Anyway, I've configured a machine with iptables and the icmp rule, to see if it causes the problem.

[gustavo-iniguez-goya]

I've reproduced an issue with 6 nodes, where the server ends up not accepting new requests, new nodes, etc. I've explained it in the commit above. The pings failed by timeout, until one of the nodes disconnect.

How many nodes do you have @zero77 ? it'd be worth testing the opensnitch-ui of latest commit: https://github.com/evilsocket/opensnitch/blob/c356c82ac79907c82d1631b2e584a0e883754942/ui/bin/opensnitch-ui

like this: ./opensnitch-ui --max-workers 100

[zero77]

@gustavo-iniguez-goya Thank you for having a look into this and for the pull request.

I used to have more than six nodes, but I am now down to three, but after this and https://github.com/evilsocket/opensnitch/issues/1438 has been fixed I will add more again. I am using iptables for now because of older packages in the debian stable repository.

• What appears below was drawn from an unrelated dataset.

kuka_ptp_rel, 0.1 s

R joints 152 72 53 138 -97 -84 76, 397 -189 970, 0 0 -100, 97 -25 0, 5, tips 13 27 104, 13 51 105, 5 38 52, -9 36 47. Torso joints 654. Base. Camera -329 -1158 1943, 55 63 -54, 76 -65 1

Can the workers be changed in the config or is it only by command line. Also is there a new release with this fix coming out soon or do I need to build from source.

[gustavo-iniguez-goya]

The workers will be configurable from the GUI. But if you want to test it, just download the opensnitch-ui from the link above, which is from the latest commit. Direct link: https://raw.githubusercontent.com/evilsocket/opensnitch/c356c82ac79907c82d1631b2e584a0e883754942/ui/bin/opensnitch-ui

Then close the current GUI, and launch the new opensnitch-ui from the command line like this: ./opensnitch-ui --max-workers 30.

No problem about using iptables by the way. I've tested it and it was not causing this issue.

The new release is imminent and will contain all these fixes. It'll be more multi-node friendly.

[zero77]

I closed the old UI and tested the new eye and got the following Error and a crash.

 python3 opensnitch-ui --max-workers 30
Loaded network aliases from /usr/lib/python3/dist-packages/opensnitch/utils/network_aliases/network_aliases.json
	~ OpenSnitch GUI - 1.7.2 ~
	protobuf: 5.29.4 - grpc: 1.51.1
-------------------------------------------------- 

QT_AUTO_SCREEN_SCALE_FACTOR: True
gRPC Max Message Length: 8MiB
                  Bytes: 8388608
[server] addr: [::]:50051
Setting synchronous = NORMAL
schema version: 3
db schema is up to date
QWidget: Must construct a QApplication before a QWidget
Aborted                    (core dumped) python3 opensnitch-ui --max-workers 30

[gustavo-iniguez-goya]

ops, ok, nevermind. I'll release the new version soon which I think should fix this issue.

[gustavo-iniguez-goya]

@zero77 v1.8.0 is out. Let's see if it fixes these issues:

https://github.com/evilsocket/opensnitch/releases/tag/v1.8.0

[zero77]

Thank you. I have updated the UI and all of the nodes and I will watch them to see if they still disconnect.